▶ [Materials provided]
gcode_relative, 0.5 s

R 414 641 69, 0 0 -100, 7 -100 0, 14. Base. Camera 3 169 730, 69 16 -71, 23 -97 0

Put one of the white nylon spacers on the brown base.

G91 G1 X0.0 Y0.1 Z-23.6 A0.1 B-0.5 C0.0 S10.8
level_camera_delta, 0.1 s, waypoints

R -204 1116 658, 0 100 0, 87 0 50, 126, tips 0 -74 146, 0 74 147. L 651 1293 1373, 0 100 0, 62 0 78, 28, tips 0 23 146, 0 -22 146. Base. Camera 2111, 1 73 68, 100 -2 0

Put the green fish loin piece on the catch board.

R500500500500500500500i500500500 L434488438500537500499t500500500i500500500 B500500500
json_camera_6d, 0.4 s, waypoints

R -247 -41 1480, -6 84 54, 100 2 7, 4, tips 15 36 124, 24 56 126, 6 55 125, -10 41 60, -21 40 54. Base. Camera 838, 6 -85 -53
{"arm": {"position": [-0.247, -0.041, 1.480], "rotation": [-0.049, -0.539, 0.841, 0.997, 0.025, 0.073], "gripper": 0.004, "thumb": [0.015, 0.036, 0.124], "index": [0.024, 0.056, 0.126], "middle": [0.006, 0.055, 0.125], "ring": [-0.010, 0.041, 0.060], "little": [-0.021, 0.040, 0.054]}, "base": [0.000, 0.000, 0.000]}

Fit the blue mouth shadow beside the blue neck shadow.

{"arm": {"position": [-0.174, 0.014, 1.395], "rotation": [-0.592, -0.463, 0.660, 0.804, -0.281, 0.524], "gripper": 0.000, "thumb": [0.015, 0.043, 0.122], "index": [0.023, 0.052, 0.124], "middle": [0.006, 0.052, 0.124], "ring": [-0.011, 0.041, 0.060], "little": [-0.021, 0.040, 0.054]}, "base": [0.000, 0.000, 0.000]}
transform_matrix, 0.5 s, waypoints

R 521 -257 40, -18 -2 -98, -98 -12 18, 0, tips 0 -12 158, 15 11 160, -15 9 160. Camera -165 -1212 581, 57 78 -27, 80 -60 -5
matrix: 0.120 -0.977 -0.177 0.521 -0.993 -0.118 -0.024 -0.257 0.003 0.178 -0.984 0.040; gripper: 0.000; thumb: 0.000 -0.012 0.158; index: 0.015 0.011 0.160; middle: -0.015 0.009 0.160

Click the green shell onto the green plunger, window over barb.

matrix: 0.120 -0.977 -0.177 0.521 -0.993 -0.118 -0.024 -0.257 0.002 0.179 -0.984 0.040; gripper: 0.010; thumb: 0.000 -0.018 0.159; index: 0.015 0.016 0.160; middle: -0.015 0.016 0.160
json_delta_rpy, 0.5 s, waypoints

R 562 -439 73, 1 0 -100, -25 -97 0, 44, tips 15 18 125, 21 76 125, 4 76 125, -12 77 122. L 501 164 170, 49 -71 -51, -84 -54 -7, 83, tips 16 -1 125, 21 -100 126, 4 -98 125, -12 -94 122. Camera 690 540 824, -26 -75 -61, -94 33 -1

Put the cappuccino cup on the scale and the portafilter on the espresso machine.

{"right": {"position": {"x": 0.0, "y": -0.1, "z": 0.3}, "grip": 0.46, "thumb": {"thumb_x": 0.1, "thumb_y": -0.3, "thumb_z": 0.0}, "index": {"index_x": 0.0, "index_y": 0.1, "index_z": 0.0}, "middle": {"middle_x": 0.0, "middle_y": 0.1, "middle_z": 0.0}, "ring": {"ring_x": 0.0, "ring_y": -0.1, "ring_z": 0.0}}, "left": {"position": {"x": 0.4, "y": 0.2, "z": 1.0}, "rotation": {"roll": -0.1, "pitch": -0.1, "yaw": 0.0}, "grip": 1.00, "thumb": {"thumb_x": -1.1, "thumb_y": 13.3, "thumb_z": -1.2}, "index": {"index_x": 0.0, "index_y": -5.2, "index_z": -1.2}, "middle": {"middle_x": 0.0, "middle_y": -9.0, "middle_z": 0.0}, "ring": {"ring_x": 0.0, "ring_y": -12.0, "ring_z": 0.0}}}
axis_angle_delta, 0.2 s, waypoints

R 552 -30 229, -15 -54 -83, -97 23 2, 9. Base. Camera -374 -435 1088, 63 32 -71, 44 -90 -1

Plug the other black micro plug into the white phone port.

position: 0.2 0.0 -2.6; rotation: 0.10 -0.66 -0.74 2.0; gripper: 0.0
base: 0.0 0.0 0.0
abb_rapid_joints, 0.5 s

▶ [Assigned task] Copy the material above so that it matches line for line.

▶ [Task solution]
gcode_relative, 0.5 s

R 414 641 69, 0 0 -100, 7 -100 0, 14. Base. Camera 3 169 730, 69 16 -71, 23 -97 0

Put one of the white nylon spacers on the brown base.

G91 G1 X0.0 Y0.1 Z-23.6 A0.1 B-0.5 C0.0 S10.8
level_camera_delta, 0.1 s, waypoints

R -204 1116 658, 0 100 0, 87 0 50, 126, tips 0 -74 146, 0 74 147. L 651 1293 1373, 0 100 0, 62 0 78, 28, tips 0 23 146, 0 -22 146. Base. Camera 2111, 1 73 68, 100 -2 0

Put the green fish loin piece on the catch board.

R500500500500500500500i500500500 L434488438500537500499t500500500i500500500 B500500500
json_camera_6d, 0.4 s, waypoints

R -247 -41 1480, -6 84 54, 100 2 7, 4, tips 15 36 124, 24 56 126, 6 55 125, -10 41 60, -21 40 54. Base. Camera 838, 6 -85 -53
{"arm": {"position": [-0.247, -0.041, 1.480], "rotation": [-0.049, -0.539, 0.841, 0.997, 0.025, 0.073], "gripper": 0.004, "thumb": [0.015, 0.036, 0.124], "index": [0.024, 0.056, 0.126], "middle": [0.006, 0.055, 0.125], "ring": [-0.010, 0.041, 0.060], "little": [-0.021, 0.040, 0.054]}, "base": [0.000, 0.000, 0.000]}

Fit the blue mouth shadow beside the blue neck shadow.

{"arm": {"position": [-0.174, 0.014, 1.395], "rotation": [-0.592, -0.463, 0.660, 0.804, -0.281, 0.524], "gripper": 0.000, "thumb": [0.015, 0.043, 0.122], "index": [0.023, 0.052, 0.124], "middle": [0.006, 0.052, 0.124], "ring": [-0.011, 0.041, 0.060], "little": [-0.021, 0.040, 0.054]}, "base": [0.000, 0.000, 0.000]}
transform_matrix, 0.5 s, waypoints

R 521 -257 40, -18 -2 -98, -98 -12 18, 0, tips 0 -12 158, 15 11 160, -15 9 160. Camera -165 -1212 581, 57 78 -27, 80 -60 -5
matrix: 0.120 -0.977 -0.177 0.521 -0.993 -0.118 -0.024 -0.257 0.003 0.178 -0.984 0.040; gripper: 0.000; thumb: 0.000 -0.012 0.158; index: 0.015 0.011 0.160; middle: -0.015 0.009 0.160

Click the green shell onto the green plunger, window over barb.

matrix: 0.120 -0.977 -0.177 0.521 -0.993 -0.118 -0.024 -0.257 0.002 0.179 -0.984 0.040; gripper: 0.010; thumb: 0.000 -0.018 0.159; index: 0.015 0.016 0.160; middle: -0.015 0.016 0.160
json_delta_rpy, 0.5 s, waypoints

R 562 -439 73, 1 0 -100, -25 -97 0, 44, tips 15 18 125, 21 76 125, 4 76 125, -12 77 122. L 501 164 170, 49 -71 -51, -84 -54 -7, 83, tips 16 -1 125, 21 -100 126, 4 -98 125, -12 -94 122. Camera 690 540 824, -26 -75 -61, -94 33 -1

Put the cappuccino cup on the scale and the portafilter on the espresso machine.

{"right": {"position": {"x": 0.0, "y": -0.1, "z": 0.3}, "grip": 0.46, "thumb": {"thumb_x": 0.1, "thumb_y": -0.3, "thumb_z": 0.0}, "index": {"index_x": 0.0, "index_y": 0.1, "index_z": 0.0}, "middle": {"middle_x": 0.0, "middle_y": 0.1, "middle_z": 0.0}, "ring": {"ring_x": 0.0, "ring_y": -0.1, "ring_z": 0.0}}, "left": {"position": {"x": 0.4, "y": 0.2, "z": 1.0}, "rotation": {"roll": -0.1, "pitch": -0.1, "yaw": 0.0}, "grip": 1.00, "thumb": {"thumb_x": -1.1, "thumb_y": 13.3, "thumb_z": -1.2}, "index": {"index_x": 0.0, "index_y": -5.2, "index_z": -1.2}, "middle": {"middle_x": 0.0, "middle_y": -9.0, "middle_z": 0.0}, "ring": {"ring_x": 0.0, "ring_y": -12.0, "ring_z": 0.0}}}
axis_angle_delta, 0.2 s, waypoints

R 552 -30 229, -15 -54 -83, -97 23 2, 9. Base. Camera -374 -435 1088, 63 32 -71, 44 -90 -1

Plug the other black micro plug into the white phone port.

position: 0.2 0.0 -2.6; rotation: 0.10 -0.66 -0.74 2.0; gripper: 0.0
base: 0.0 0.0 0.0
abb_rapid_joints, 0.5 s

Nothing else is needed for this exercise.